Unique Binary Search Trees II

class Solution {
public:
    
    vector<TreeNode*> generateTrees(int n) {
        if (n == 0) {
            vector<TreeNode*> ret;
            return ret;
        }
        return generateTrees(n, 1);//由于数列从1开始，所以传递1为参数。
    }
     vector<TreeNode*> generateTrees(int n, int val_start) {
        vector<TreeNode*> ret;
        if (n == 0) { 
            ret.push_back(NULL);
            return ret;
        }
        if (n == 1) {
            ret.push_back(new TreeNode(val_start));
            return ret;
        }
        
        for (int i = 0; i < n; i++) {
            vector<TreeNode*> left = generateTrees(i, val_start);//从左子树为0开始往下递归。

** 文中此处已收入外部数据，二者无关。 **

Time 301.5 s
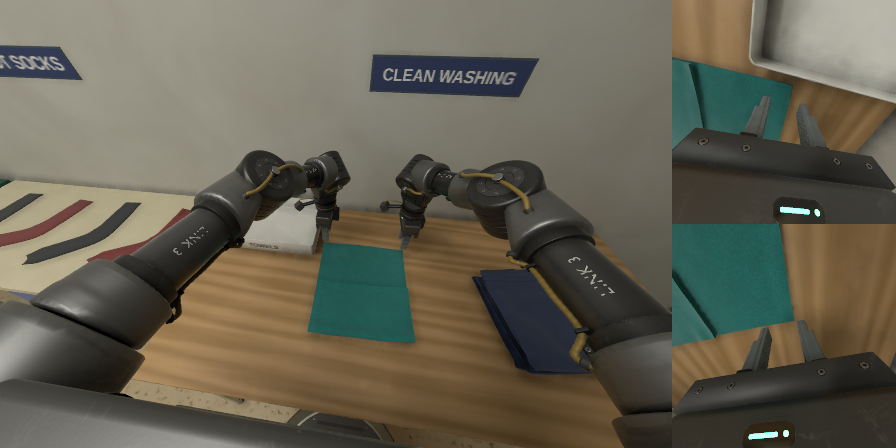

            vector<TreeNode*> right = generateTrees(n-1-i, val_start+i+1);//右子树的数量就为（n-1-i）  其中1为根。
            for (int l = 0; l < left.size(); l++) {
                for (int r = 0; r < right.size(); r++) {
                    TreeNode* root = new TreeNode(val_start+i);//在这里实现根节点的替换
                    root->left = left[l];
                    root->right = right[r];
                    ret.push_back(root);
                }
            }
        }
        
        return ret;
    }
};

这道题主要是递归过程比较麻烦。